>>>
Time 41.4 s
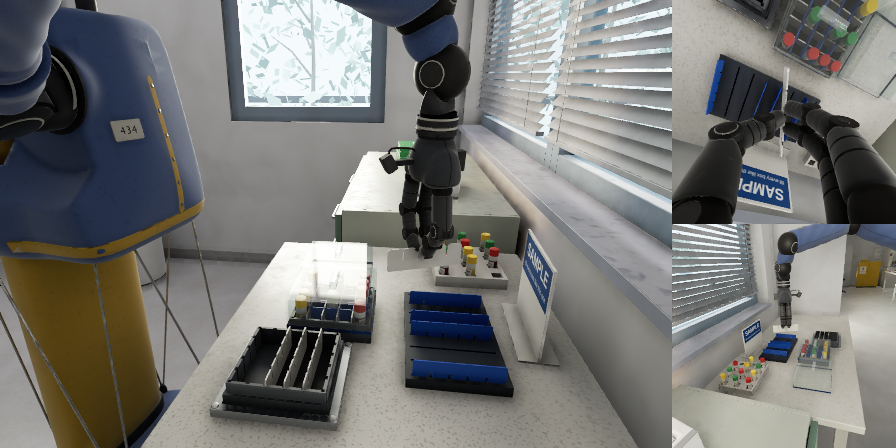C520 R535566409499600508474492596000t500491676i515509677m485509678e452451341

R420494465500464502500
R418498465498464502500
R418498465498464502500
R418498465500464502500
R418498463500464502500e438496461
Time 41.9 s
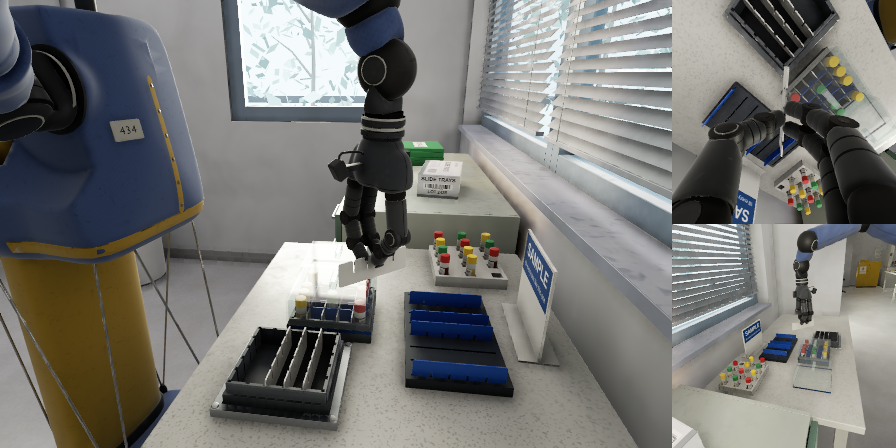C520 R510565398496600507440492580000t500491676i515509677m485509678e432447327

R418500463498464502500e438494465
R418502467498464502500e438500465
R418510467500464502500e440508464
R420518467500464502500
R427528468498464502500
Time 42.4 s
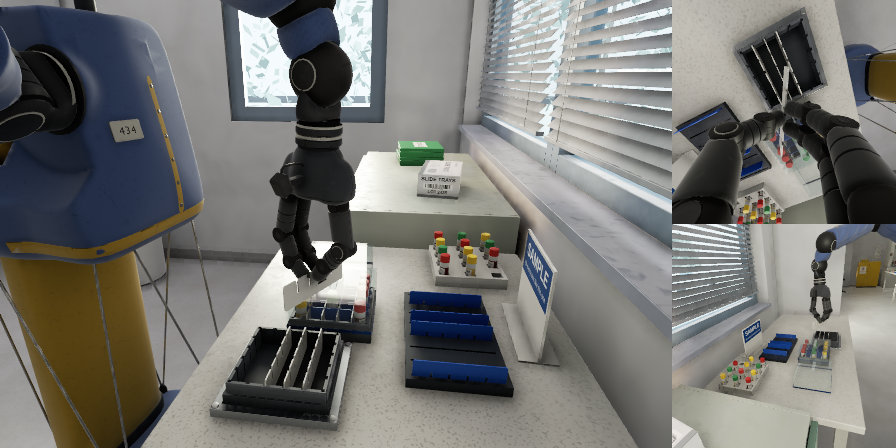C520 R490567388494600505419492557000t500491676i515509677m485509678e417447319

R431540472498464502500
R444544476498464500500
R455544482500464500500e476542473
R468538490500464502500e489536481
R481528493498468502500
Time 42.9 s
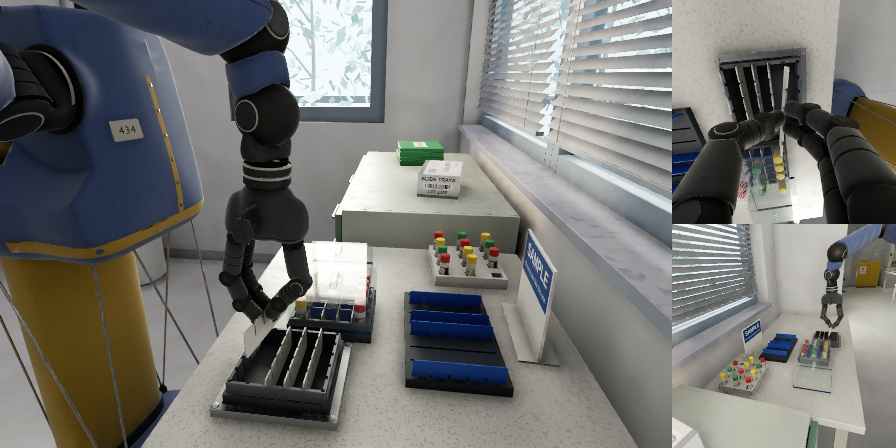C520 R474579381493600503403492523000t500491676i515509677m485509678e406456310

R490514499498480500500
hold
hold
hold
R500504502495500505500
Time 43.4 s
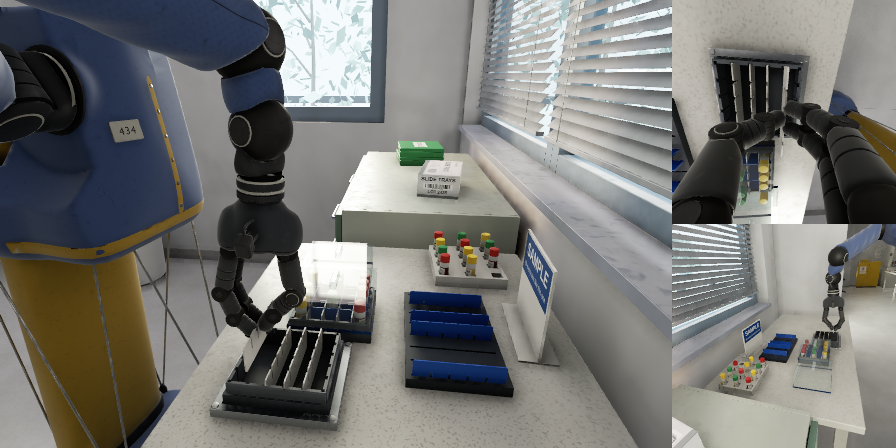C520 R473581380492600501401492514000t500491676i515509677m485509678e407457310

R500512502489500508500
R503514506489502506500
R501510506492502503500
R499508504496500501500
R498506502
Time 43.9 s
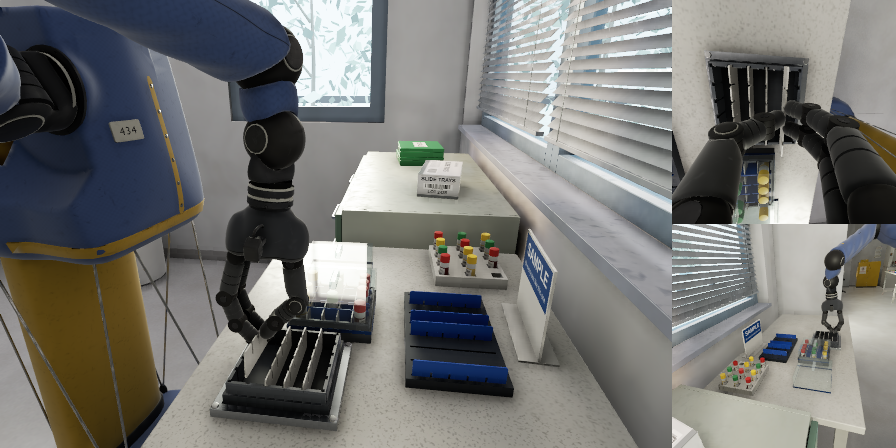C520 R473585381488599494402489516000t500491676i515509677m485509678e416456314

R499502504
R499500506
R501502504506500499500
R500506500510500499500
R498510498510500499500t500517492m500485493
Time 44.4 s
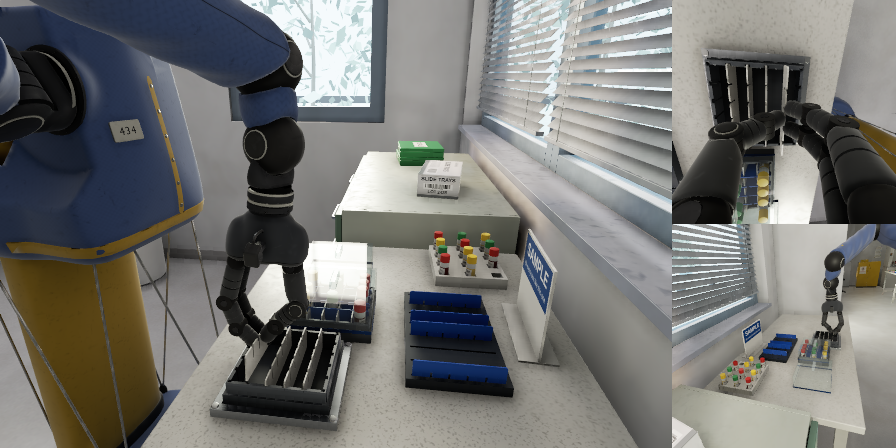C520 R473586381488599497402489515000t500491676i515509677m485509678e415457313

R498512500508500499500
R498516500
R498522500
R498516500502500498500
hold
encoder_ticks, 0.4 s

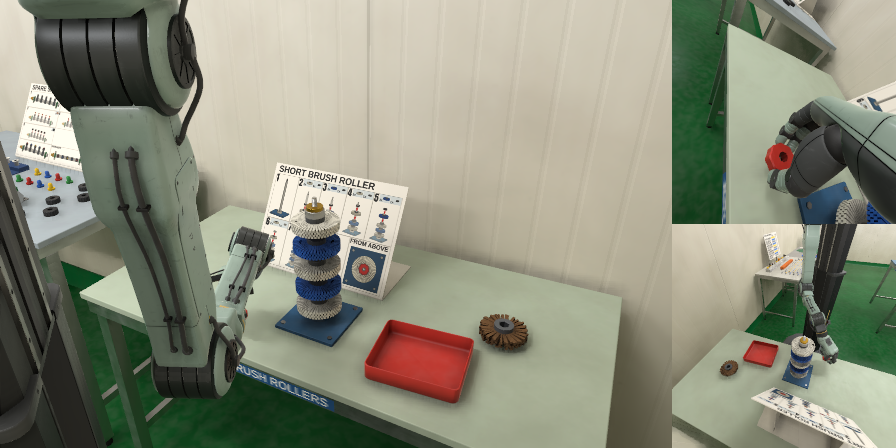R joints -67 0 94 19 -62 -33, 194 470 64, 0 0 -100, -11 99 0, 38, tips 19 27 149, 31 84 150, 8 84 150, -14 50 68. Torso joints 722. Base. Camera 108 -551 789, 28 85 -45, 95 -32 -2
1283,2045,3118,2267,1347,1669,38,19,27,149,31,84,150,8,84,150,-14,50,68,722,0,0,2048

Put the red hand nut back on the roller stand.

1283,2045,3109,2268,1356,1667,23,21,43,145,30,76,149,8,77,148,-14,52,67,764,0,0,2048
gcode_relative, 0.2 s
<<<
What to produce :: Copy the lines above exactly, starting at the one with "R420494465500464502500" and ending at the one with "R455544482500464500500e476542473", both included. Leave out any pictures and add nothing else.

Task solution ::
R420494465500464502500
R418498465498464502500
R418498465498464502500
R418498465500464502500
R418498463500464502500e438496461
Time 41.9 s
C520 R510565398496600507440492580000t500491676i515509677m485509678e432447327

R418500463498464502500e438494465
R418502467498464502500e438500465
R418510467500464502500e440508464
R420518467500464502500
R427528468498464502500
Time 42.4 s
C520 R490567388494600505419492557000t500491676i515509677m485509678e417447319

R431540472498464502500
R444544476498464500500
R455544482500464500500e476542473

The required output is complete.